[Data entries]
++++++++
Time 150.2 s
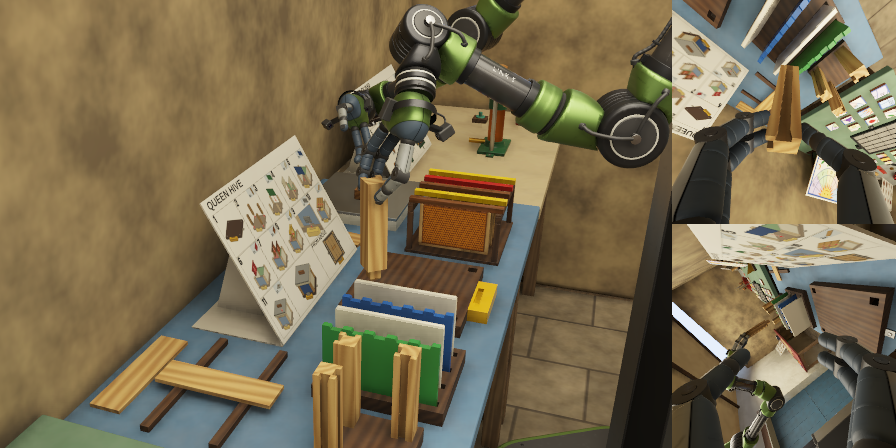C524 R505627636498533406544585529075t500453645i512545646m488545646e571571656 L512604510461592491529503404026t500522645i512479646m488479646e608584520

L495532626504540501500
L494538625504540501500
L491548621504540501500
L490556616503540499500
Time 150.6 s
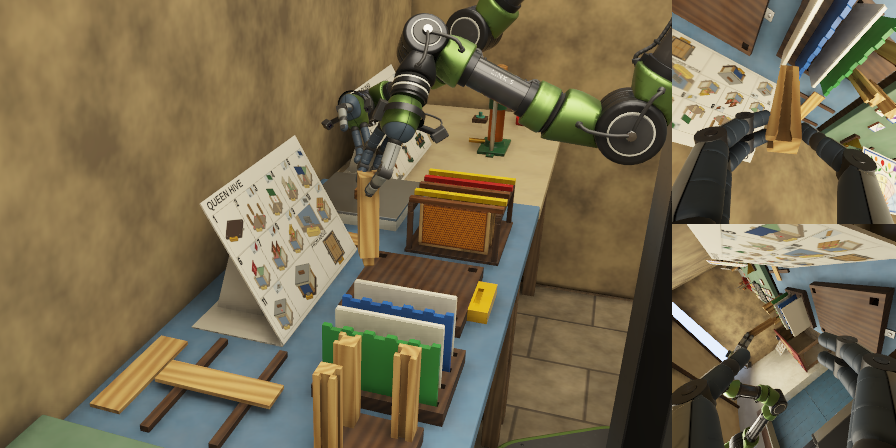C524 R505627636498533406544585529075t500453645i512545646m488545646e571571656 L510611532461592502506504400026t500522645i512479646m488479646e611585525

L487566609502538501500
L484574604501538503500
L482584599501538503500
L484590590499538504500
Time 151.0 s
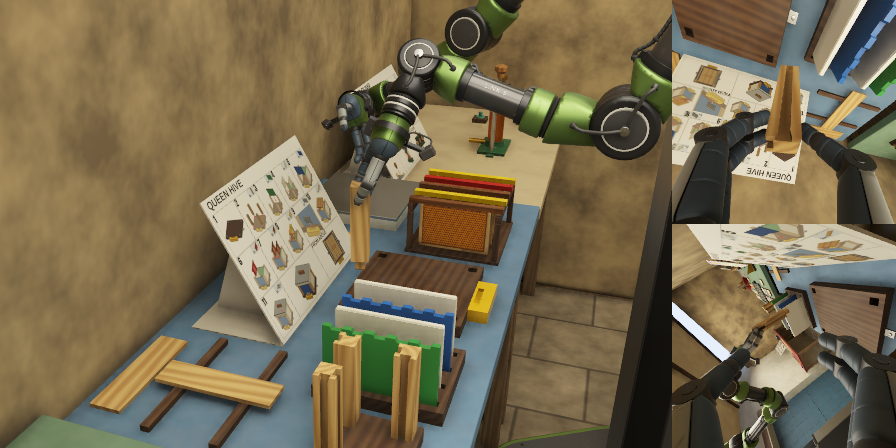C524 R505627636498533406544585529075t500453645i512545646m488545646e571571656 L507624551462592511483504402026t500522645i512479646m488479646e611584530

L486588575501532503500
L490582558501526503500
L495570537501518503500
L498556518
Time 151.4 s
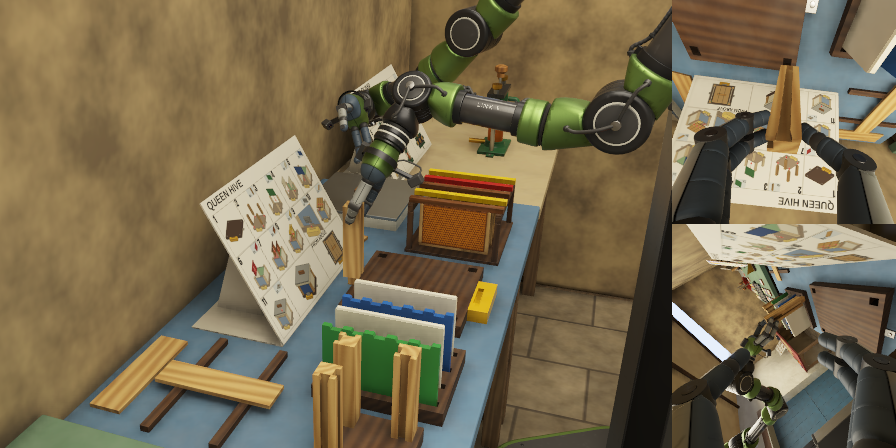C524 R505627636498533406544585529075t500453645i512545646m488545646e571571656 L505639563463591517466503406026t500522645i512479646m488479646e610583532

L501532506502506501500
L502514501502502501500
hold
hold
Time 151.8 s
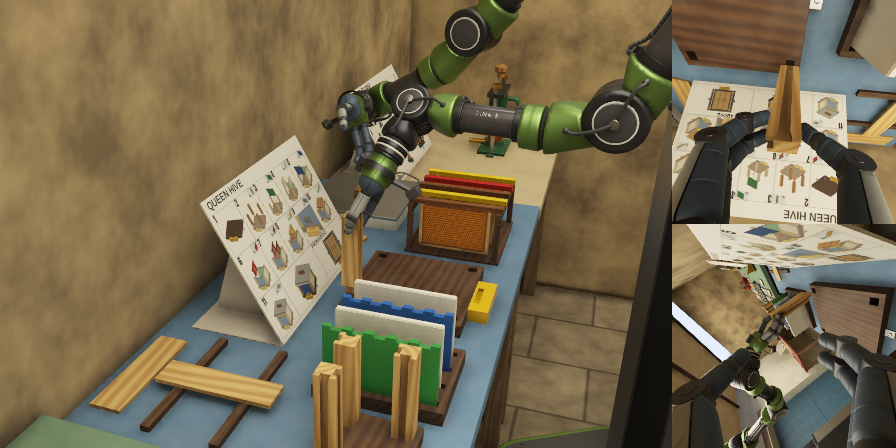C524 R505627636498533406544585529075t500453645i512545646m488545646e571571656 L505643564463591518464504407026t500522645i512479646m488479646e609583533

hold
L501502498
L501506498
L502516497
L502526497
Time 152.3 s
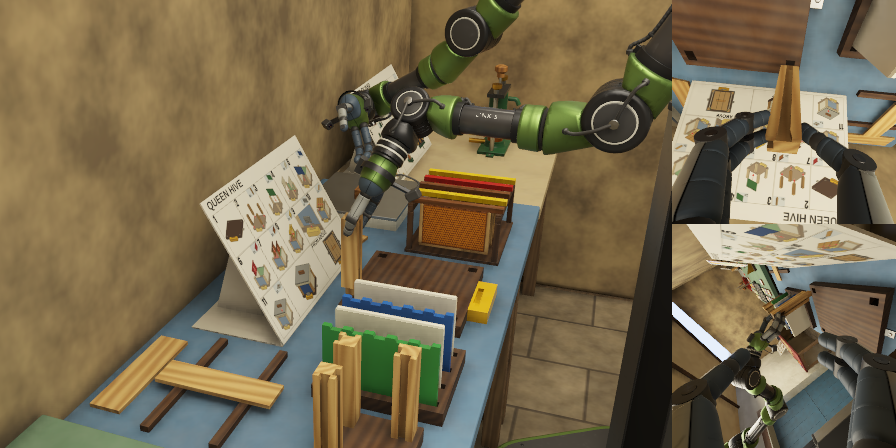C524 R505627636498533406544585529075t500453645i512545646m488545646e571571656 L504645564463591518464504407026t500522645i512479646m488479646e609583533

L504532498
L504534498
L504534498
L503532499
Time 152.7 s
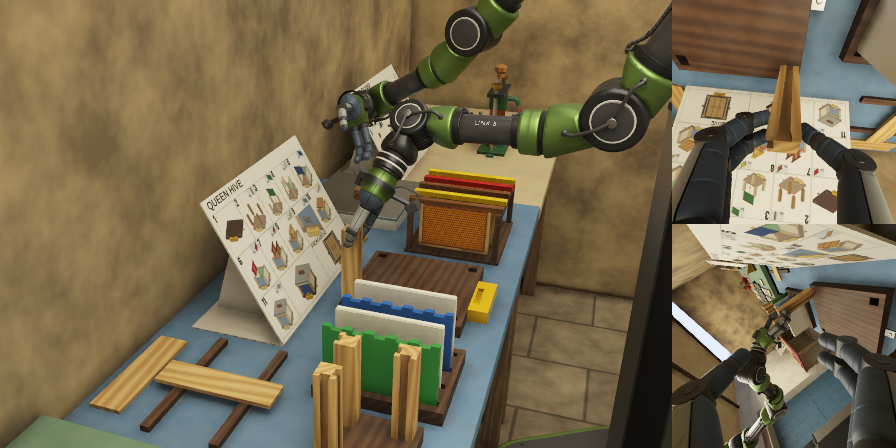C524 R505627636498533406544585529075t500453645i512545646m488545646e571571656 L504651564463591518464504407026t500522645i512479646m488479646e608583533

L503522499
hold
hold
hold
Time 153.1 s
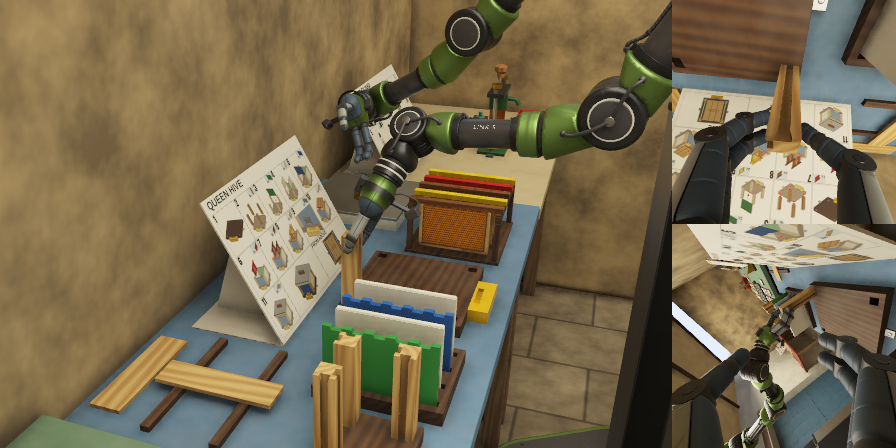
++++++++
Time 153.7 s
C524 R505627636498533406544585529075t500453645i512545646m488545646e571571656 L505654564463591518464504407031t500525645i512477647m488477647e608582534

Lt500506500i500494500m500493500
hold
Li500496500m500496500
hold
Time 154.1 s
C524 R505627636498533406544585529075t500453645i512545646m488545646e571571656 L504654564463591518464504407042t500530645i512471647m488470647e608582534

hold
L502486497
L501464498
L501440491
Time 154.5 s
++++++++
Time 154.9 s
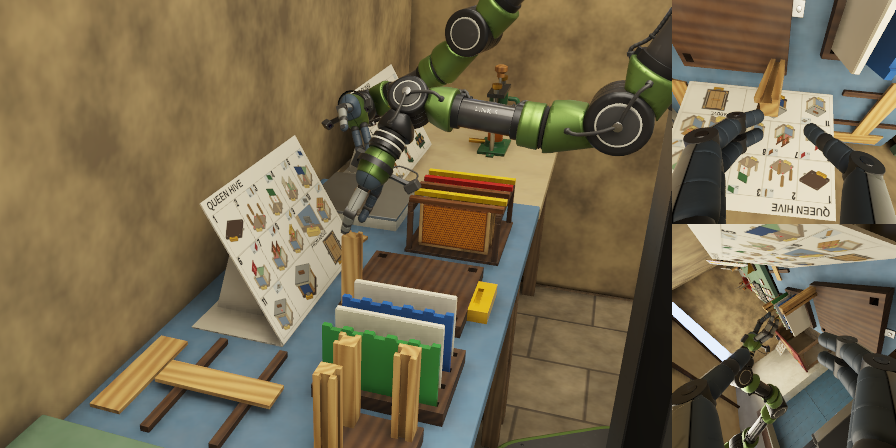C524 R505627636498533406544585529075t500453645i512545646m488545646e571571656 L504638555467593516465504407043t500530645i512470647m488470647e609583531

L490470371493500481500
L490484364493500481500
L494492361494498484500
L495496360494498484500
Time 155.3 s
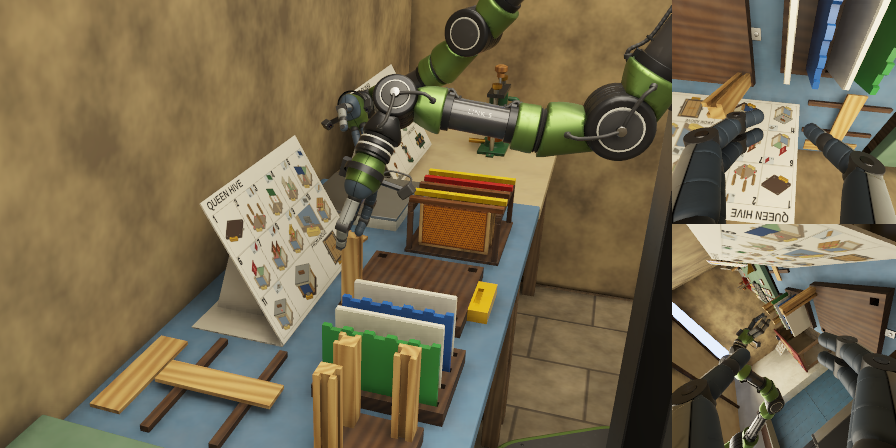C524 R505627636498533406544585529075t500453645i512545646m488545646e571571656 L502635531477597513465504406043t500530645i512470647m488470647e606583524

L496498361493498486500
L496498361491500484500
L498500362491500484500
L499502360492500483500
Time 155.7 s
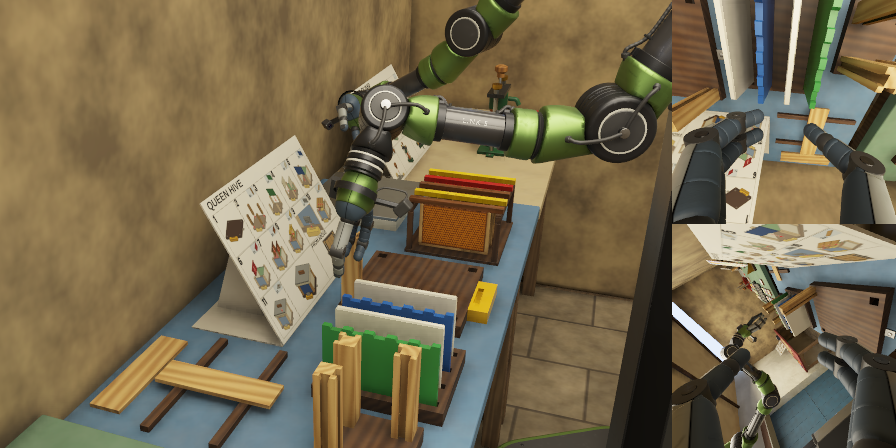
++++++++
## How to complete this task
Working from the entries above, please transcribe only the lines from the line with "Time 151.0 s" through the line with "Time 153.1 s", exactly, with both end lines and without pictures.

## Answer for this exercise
Time 151.0 s
C524 R505627636498533406544585529075t500453645i512545646m488545646e571571656 L507624551462592511483504402026t500522645i512479646m488479646e611584530

L486588575501532503500
L490582558501526503500
L495570537501518503500
L498556518
Time 151.4 s
C524 R505627636498533406544585529075t500453645i512545646m488545646e571571656 L505639563463591517466503406026t500522645i512479646m488479646e610583532

L501532506502506501500
L502514501502502501500
hold
hold
Time 151.8 s
C524 R505627636498533406544585529075t500453645i512545646m488545646e571571656 L505643564463591518464504407026t500522645i512479646m488479646e609583533

hold
L501502498
L501506498
L502516497
L502526497
Time 152.3 s
C524 R505627636498533406544585529075t500453645i512545646m488545646e571571656 L504645564463591518464504407026t500522645i512479646m488479646e609583533

L504532498
L504534498
L504534498
L503532499
Time 152.7 s
C524 R505627636498533406544585529075t500453645i512545646m488545646e571571656 L504651564463591518464504407026t500522645i512479646m488479646e608583533

L503522499
hold
hold
hold
Time 153.1 s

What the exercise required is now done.